Systemic infusion of the peripherally-acting vasoconstrictor norepinephrine was employed as a positive control for any potential non-specific or detrimental effects of the AV3V lesion on cardiovascular function. As shown in Figure 4A, AV3V lesions had no effect on hypertension produced by norepinephrine. When immune cell activation and vascular inflammation were measured, similar increases in circulating T cells expressing the early activation marker CD69 and the tissue homing marker CD44^high were observed in both AV3V-lesioned and sham-operated animals (Figure 4B–C). Moreover, norepinephrine infusion also promoted vascular inflammation assessed by aortic accumulation of CD45+ leukocytes and CD3+ T cells, irrespective of whether mice had sustained AV3V lesions or not (Figure 4C–E). These results indicate that AV3V lesions do not impair the production of hypertension and T cell activation produced by a peripherally-acting stimulus.

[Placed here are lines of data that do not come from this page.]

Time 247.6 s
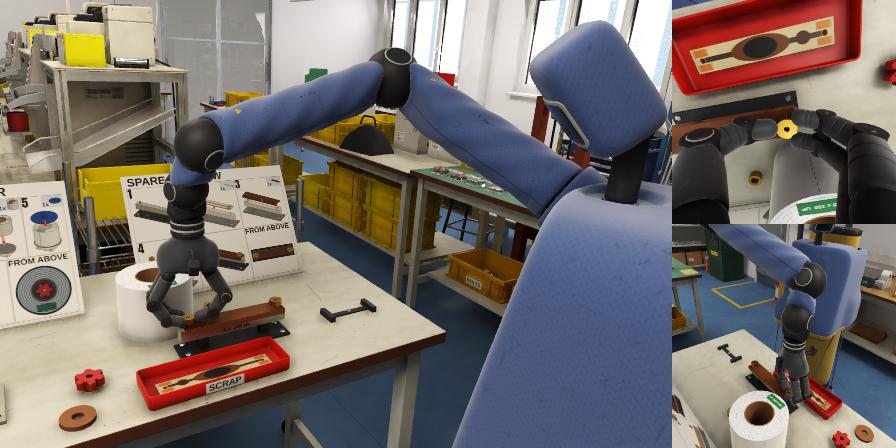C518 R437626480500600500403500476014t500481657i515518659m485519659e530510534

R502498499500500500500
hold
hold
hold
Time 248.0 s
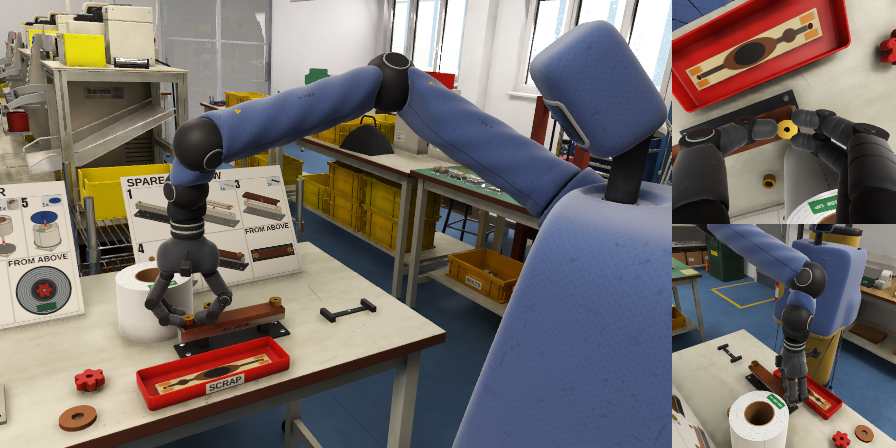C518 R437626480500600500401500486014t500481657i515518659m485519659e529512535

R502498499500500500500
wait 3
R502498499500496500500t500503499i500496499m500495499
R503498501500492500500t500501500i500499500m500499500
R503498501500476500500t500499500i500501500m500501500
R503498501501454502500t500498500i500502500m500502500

We further confirmed that, as in the case of angiotensin II, T cells largely mediate the hypertensive response to norepinephrine, as the blood pressure elevation to this catecholamine was markedly reduced in RAG-1^−/− mice and restored by adoptive transfer of T cells (Figure 4F).

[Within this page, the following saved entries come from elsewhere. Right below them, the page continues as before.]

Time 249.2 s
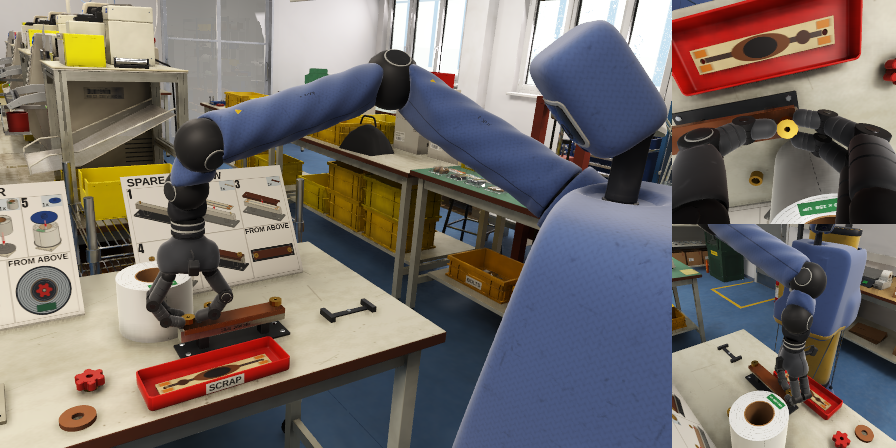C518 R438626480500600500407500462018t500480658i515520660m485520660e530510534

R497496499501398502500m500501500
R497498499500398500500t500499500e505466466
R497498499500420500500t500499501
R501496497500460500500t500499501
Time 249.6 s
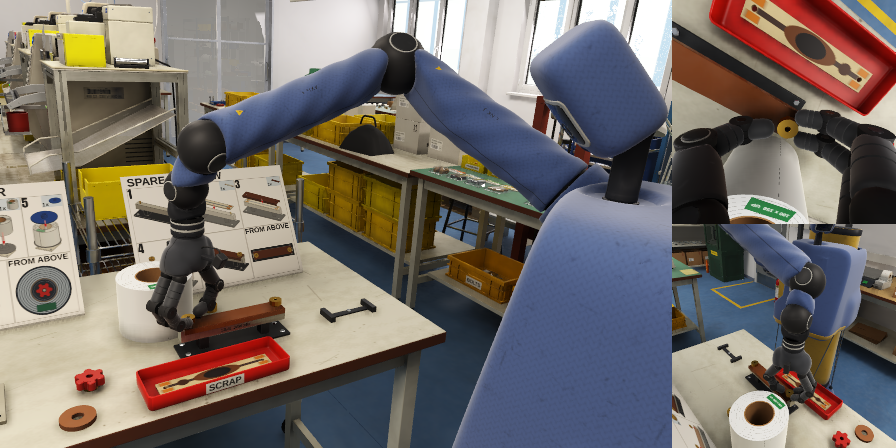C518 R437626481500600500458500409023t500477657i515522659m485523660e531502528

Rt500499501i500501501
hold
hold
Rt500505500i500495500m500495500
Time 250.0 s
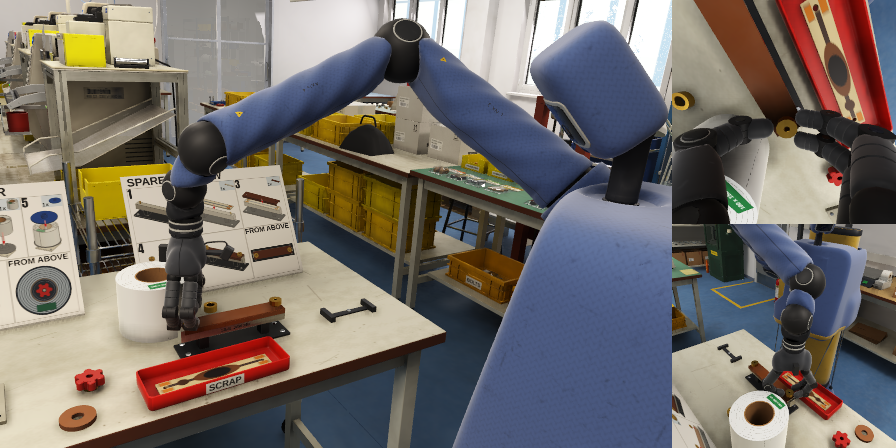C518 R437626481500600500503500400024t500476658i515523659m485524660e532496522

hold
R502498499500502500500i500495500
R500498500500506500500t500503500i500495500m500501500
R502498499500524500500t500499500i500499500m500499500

Effect of preventing hypertension with hydralazine on vascular superoxide, T cell activation and vascular inflammation

Results from the previous experiments using angiotensin II and norepinephrine infusion to produce hypertension suggest that immune cell activation may be more dependent on elevated arterial pressure per se, rather than the specific stimulus that produces it. To determine whether the reduction in T cell activation and vascular inflammation following AV3V ablation and angiotensin II infusion was a consequence of preventing hypertension, we administered hydralazine via the drinking water during angiotensin II infusion. Following 2 weeks of angiotensin II infusion, hydralazine eliminated the elevation in blood pressure to angiotensin II (Figure 5A) as well as vascular superoxide production (Figure 5B). Hydralazine also prevented the activation of circulating T cells (Figure 5C–D) as well as vascular accumulation of inflammatory cells (Figure 5E–F). We also examined the effect of hydralazine administration during norepinephrine infusion. As in the case of angiotensin II, hydralazine prevented the increase in arterial pressure, T cell activation and infiltration during norepinephrine induced-hypertension (Online Figure I).

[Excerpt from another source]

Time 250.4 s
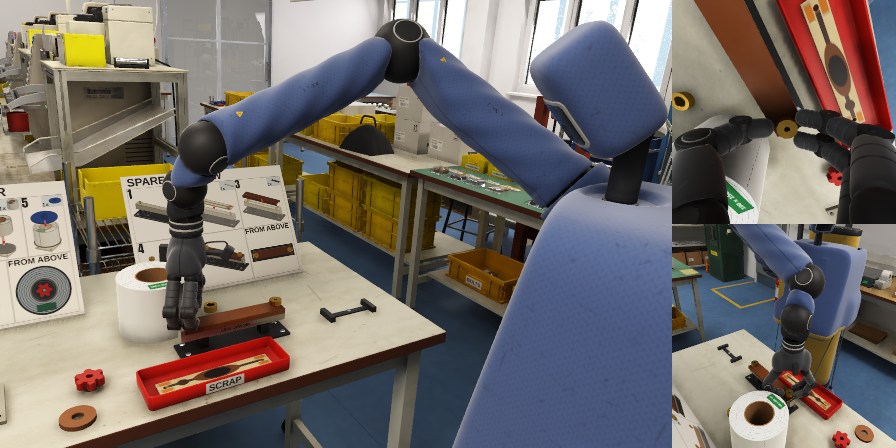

The effects of hydralazine on T cell activation and vascular inflammation could be related to its anti-hypertensive actions, or alternatively to a direct effect on T cells that might prevent their activation. To distinguish between these possibilities, we performed studies using OT2 mice. OT2 mice are transgenic for a T cell receptor that induces production of CD4+ activated T cells when the receptor is activated by the peptide ovalbumin 323-339. OT2 mice were injected on day 1 intraperitoneally with ovalbumin (OVA) 323-339 peptide (0.5μg/μl) or vehicle (Al(OH)₃ (2.5μg/μl)) and hydralazine was administered in the drinking water during the 7 days. Blood pressure was not significantly changed between groups (OVA: 122 ± 5.7; Al(OH)₃ 122 ±.76 mmHg) (Hydralazine + OVA: 113 ± 1.3 mmHg; Hydralazine + Al(OH)₃ 113 ±10.1 mmHg). In control mice, OVA markedly enhanced T cell activation as evidenced by an increase in CD69 and in CD44^high expressed on CD4+ cells (Figure 6A and 6B) compared to OT2 mice treated with vehicle Al(OH)₃. Treatment of OT2 mice with hydralazine for one week did not diminish T-cell activation evoked by OVA (Figure 6A and 6B). These results indicate that hydralazine does not impair T cell activation in response to a non-hypertensive stimulus.